Rx to follow, as the message was too long.

This is the Rx. There will be several of them for different parts of the layout when I get that far. It's just a Nano and nRF24L01 at the moment, and received data displays on the serial monitor.

//*******DATA STRUCTURE*******
struct Tx_Data {
  byte speed;
  byte direction;
  bool sections[4];
  byte fyTrack;
  byte point;
  byte other;
} data;
bool dataChanged = false;

//*******RADIO*******
#include <SPI.h>
#include "RF24.h"

byte addresses[][6] = {"HEtx1", "HErx1", "HErx2"};
RF24 radio(9, 10);

void setup() {

  Serial.begin(9600);
  Serial.println(F("HErx1"));

  //*******RADIO*******
  radio.begin();
  radio.setPALevel(RF24_PA_LOW); //RF24_PA_MIN, RF24_PA_LOW, RF24_PA_HIGH and RF24_PA_MAX (-18dBm, -12dBm,-6dBM, and 0dBm)

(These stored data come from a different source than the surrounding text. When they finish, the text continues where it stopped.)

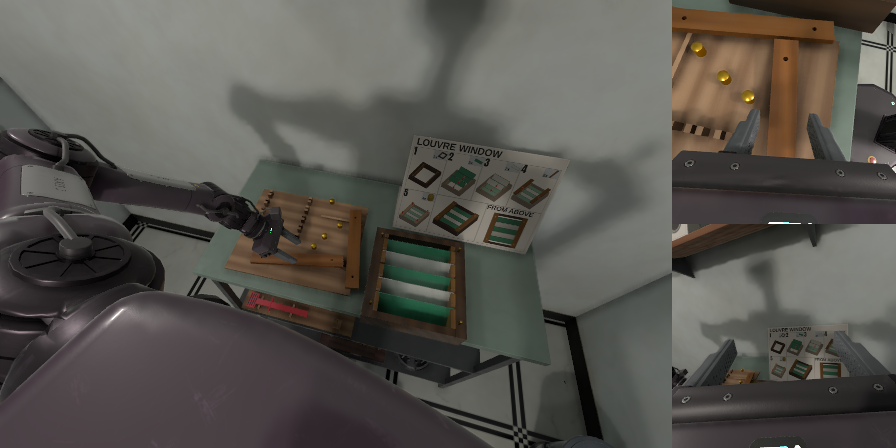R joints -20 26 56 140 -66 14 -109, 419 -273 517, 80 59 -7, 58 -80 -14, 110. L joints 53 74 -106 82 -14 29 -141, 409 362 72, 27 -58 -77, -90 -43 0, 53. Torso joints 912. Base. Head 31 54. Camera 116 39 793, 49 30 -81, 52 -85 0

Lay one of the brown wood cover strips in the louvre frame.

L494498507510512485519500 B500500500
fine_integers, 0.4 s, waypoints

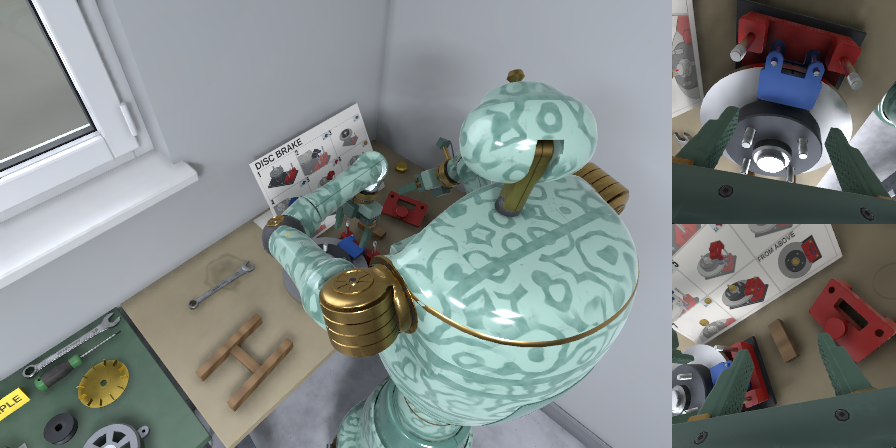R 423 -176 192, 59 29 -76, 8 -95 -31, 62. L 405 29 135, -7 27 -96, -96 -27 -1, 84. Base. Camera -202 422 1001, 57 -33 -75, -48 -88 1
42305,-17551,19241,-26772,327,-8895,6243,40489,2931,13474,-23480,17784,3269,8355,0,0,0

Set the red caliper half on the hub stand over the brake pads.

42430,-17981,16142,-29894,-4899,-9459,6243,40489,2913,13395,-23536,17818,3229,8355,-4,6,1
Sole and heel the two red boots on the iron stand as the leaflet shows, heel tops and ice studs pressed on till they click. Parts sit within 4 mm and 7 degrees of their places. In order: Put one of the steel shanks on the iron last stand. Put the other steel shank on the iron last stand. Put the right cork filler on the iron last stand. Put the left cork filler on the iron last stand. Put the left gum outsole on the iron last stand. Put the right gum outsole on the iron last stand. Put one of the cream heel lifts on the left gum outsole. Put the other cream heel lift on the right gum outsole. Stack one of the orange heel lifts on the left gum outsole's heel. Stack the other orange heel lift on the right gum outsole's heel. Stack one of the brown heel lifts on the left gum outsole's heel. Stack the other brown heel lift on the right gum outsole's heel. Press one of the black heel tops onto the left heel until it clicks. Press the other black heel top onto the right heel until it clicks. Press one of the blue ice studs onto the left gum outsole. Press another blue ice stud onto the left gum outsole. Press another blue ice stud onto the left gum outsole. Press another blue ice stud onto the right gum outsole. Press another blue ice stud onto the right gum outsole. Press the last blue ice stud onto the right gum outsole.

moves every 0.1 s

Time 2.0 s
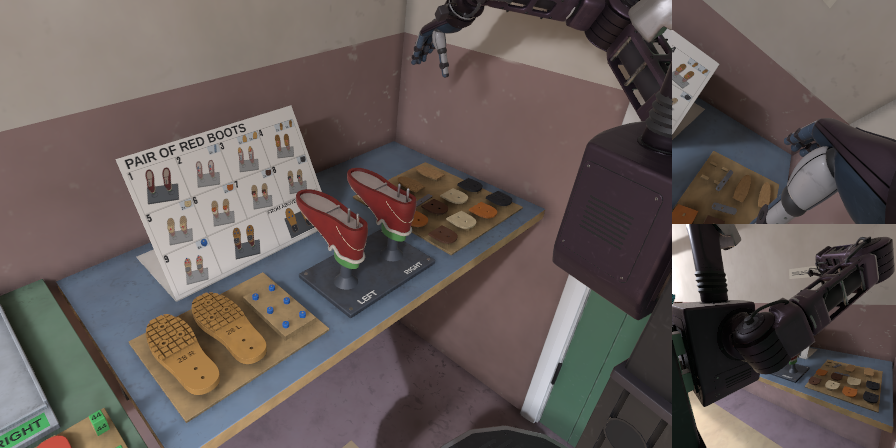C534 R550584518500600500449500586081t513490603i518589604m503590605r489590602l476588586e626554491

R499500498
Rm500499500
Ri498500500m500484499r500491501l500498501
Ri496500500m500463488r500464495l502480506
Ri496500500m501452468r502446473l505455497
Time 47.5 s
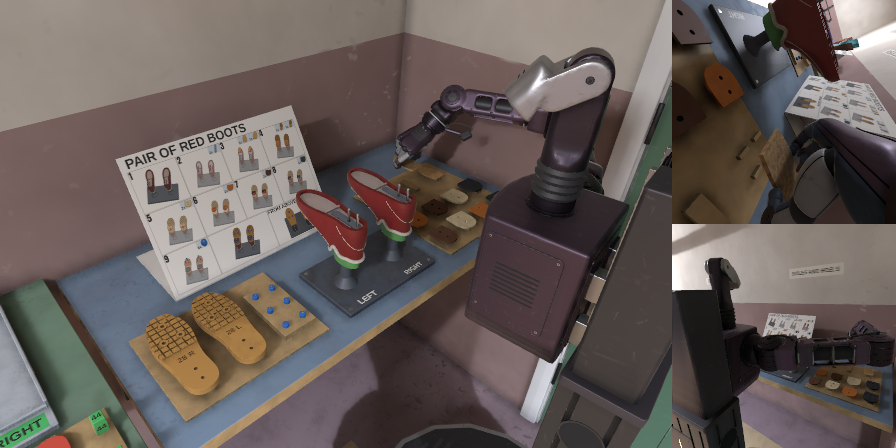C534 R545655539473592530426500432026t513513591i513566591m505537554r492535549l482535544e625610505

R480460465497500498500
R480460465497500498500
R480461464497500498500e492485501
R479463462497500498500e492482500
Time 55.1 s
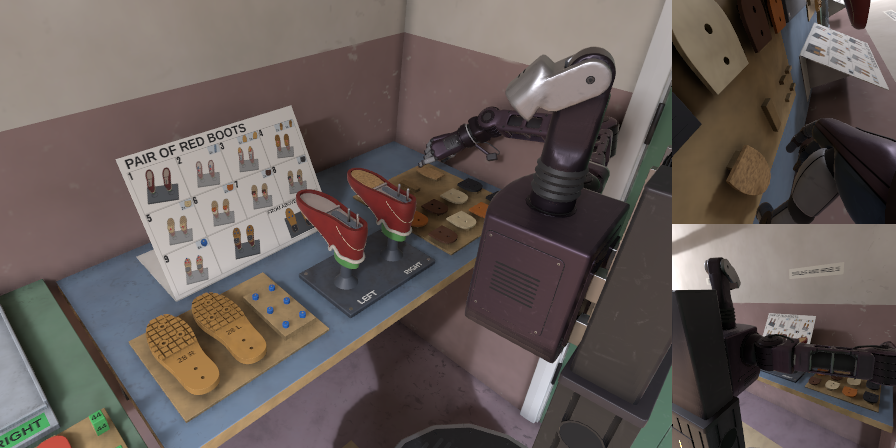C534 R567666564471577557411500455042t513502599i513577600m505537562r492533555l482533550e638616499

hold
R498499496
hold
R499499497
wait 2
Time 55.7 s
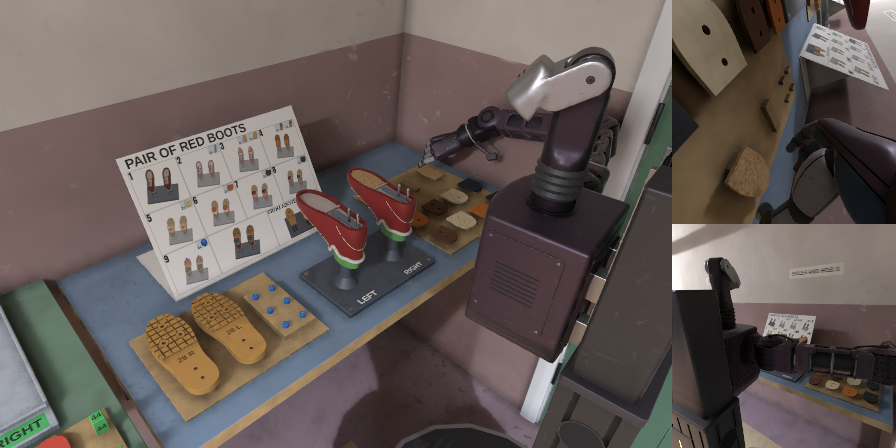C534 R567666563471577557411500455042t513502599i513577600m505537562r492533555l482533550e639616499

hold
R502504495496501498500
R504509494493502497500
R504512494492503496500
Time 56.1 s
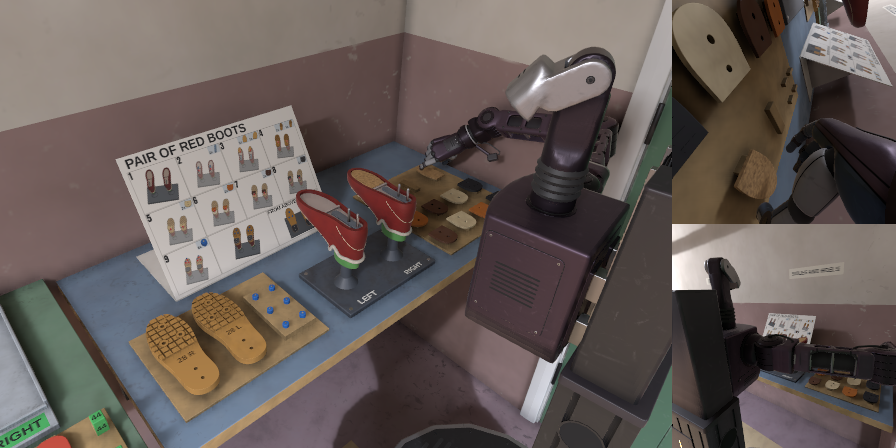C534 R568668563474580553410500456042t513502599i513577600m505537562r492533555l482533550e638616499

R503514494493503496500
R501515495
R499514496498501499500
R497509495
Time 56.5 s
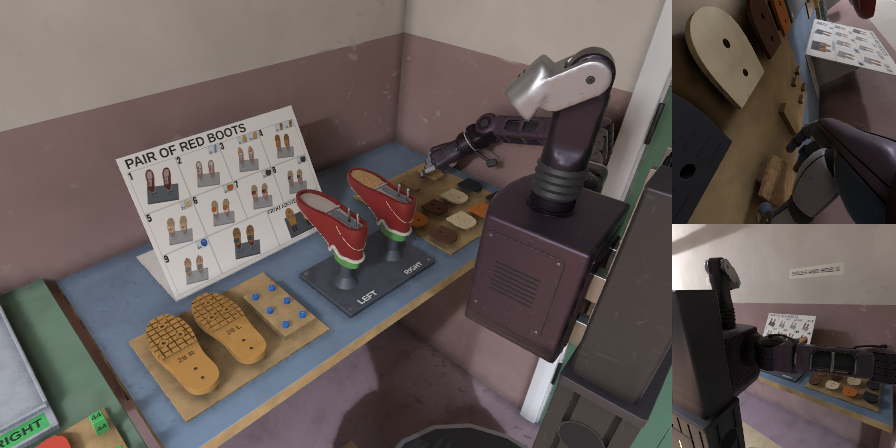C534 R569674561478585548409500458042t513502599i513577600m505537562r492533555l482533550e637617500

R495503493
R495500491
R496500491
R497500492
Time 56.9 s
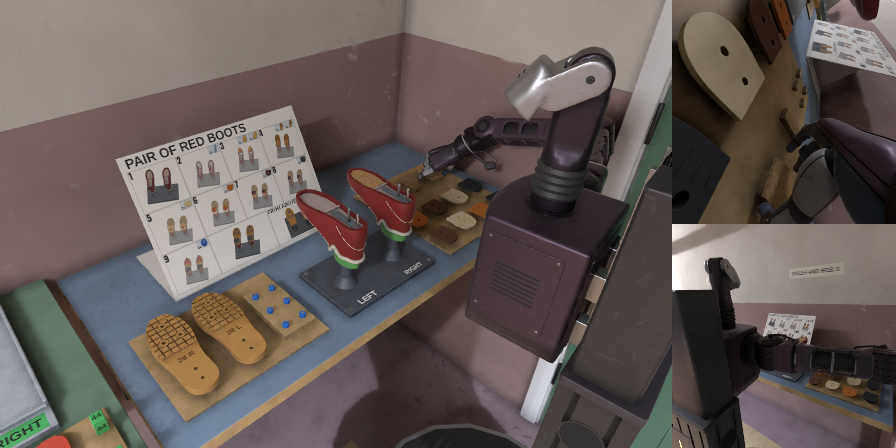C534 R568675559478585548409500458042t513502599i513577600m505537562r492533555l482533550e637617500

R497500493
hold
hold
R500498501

  //radio.openWritingPipe(addresses[1]);
  radio.openReadingPipe(1, addresses[0]);
  radio.startListening();
}

void loop() {
  if (radio.available()) {
    radio.read( &data, sizeof(data) );             // Get the payload
    Serial.print(char(data.direction));
    Serial.print(data.speed);
    Serial.print(" Sect:");
    if (data.sections[0]) {
      Serial.print("A");
    }
    if (data.sections[1]) {
      Serial.print("B");
    }
    if (data.sections[2]) {
      Serial.print("C");
    }
    if (data.sections[3]) {
      Serial.print("D");
    }
    Serial.print(" FY:");
    Serial.print(char(data.fyTrack));
    Serial.print(" Point:");
    Serial.println(char(data.point));
  }


}

I've had to attach a screenshot of the serial monitor, as I couldn't paste the text as displayed. However, this is how it pastes into LibreOffice, with a # where there's no data. I don't know if that's relevant.

HErx1
F0 Sect: FY:# Point:#
F0 Sect: FY:# Point:#
F0 Sect: FY:# Point:#
F7 Sect: FY:# Point:#
F62 Sect: FY:# Point:#
F91 Sect: FY:# Point:#
F99 Sect: FY:# Point:#
F99 Sect: FY:# Point:5
F99 Sect: FY:# Point:6
F99 Sect: FY:B Point:6
F99 Sect: FY:C Point:6
F104 Sect: FY:C Point:6
F123 Sect: FY:C Point:6
F145 Sect: FY:C Point:6
F147 Sect: FY:C Point:6
F147 Sect:B FY:C Point:6
F147 Sect:BC FY:C Point:6

Screenshot from 2019-05-06 22-28-10.png

Images from Reply #3 and #4 so we don't have to download them. See this Simple Image Guide

Screenshot from 2019-05-06 22-28-10.png

...R

My wild guess is that your Tx is sending the data too often and some messages fail.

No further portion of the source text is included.